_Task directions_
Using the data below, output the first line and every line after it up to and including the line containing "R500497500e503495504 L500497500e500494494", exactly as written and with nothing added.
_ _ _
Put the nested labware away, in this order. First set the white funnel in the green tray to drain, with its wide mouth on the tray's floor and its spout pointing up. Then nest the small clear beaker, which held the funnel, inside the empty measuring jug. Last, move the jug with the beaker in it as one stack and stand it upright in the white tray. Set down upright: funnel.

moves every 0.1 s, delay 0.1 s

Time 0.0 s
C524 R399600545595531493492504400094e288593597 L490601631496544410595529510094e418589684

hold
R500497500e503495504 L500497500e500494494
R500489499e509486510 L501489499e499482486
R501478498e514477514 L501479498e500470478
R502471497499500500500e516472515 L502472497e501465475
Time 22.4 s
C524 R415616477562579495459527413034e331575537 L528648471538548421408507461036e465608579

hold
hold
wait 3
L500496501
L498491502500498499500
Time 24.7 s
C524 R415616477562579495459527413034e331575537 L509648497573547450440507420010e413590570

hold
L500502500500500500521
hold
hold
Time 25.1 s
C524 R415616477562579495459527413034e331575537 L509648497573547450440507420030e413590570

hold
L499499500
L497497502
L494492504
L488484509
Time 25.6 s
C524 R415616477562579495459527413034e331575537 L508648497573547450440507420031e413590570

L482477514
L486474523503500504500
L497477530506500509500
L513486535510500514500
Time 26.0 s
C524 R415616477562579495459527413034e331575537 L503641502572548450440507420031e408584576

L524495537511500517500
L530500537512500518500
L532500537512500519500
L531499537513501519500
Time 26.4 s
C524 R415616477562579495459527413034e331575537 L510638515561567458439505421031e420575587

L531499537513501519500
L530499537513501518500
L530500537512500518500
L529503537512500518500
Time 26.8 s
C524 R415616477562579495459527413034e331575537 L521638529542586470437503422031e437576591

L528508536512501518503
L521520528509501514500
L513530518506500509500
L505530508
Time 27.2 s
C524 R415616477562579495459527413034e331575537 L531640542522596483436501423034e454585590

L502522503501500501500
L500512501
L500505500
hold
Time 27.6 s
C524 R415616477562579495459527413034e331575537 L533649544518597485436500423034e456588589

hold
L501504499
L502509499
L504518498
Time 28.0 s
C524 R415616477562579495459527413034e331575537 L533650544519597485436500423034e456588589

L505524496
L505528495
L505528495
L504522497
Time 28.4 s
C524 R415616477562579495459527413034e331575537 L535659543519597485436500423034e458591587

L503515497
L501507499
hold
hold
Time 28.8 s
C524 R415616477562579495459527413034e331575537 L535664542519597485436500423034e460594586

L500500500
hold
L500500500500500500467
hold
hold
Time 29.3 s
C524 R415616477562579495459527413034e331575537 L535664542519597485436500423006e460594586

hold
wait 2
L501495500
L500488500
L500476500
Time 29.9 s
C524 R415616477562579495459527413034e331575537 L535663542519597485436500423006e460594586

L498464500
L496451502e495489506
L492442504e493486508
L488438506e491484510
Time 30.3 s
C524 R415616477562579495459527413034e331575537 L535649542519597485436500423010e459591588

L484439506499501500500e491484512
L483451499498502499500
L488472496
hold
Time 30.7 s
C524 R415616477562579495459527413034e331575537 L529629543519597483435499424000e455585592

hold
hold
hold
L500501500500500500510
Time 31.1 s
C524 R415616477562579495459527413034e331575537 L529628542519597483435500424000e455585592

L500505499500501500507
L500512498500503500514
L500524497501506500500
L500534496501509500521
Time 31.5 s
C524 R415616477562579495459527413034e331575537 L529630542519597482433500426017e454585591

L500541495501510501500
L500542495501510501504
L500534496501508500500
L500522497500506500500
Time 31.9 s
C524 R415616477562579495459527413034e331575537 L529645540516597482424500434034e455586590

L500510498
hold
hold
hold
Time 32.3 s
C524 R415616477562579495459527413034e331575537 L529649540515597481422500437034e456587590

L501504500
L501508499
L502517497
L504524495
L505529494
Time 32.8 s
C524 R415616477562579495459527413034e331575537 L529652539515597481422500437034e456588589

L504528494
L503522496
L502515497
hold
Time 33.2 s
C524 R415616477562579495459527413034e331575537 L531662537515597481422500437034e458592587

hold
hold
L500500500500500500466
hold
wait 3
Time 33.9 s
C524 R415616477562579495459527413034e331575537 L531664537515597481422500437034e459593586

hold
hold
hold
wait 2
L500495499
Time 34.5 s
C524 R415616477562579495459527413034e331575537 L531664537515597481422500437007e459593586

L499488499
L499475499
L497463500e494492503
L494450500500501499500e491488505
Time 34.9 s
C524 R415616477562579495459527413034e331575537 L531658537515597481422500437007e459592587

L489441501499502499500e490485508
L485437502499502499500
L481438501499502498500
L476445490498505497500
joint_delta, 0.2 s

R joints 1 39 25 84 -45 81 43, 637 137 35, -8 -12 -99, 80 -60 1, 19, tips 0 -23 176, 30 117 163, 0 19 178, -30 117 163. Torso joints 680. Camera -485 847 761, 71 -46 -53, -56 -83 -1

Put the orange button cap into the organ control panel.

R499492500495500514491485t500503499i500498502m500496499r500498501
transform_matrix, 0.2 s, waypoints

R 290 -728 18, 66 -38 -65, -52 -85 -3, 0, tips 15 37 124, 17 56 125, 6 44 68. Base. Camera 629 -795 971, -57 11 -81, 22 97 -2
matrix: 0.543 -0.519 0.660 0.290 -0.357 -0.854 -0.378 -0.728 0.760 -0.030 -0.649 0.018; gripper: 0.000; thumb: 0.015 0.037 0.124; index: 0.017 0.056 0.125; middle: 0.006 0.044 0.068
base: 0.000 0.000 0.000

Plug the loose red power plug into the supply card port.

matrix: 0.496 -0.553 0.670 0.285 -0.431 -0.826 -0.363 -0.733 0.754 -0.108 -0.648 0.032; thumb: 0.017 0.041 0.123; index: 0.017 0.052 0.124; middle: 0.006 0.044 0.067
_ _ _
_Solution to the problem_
Put the nested labware away, in this order. First set the white funnel in the green tray to drain, with its wide mouth on the tray's floor and its spout pointing up. Then nest the small clear beaker, which held the funnel, inside the empty measuring jug. Last, move the jug with the beaker in it as one stack and stand it upright in the white tray. Set down upright: funnel.

moves every 0.1 s, delay 0.1 s

Time 0.0 s
C524 R399600545595531493492504400094e288593597 L490601631496544410595529510094e418589684

hold
R500497500e503495504 L500497500e500494494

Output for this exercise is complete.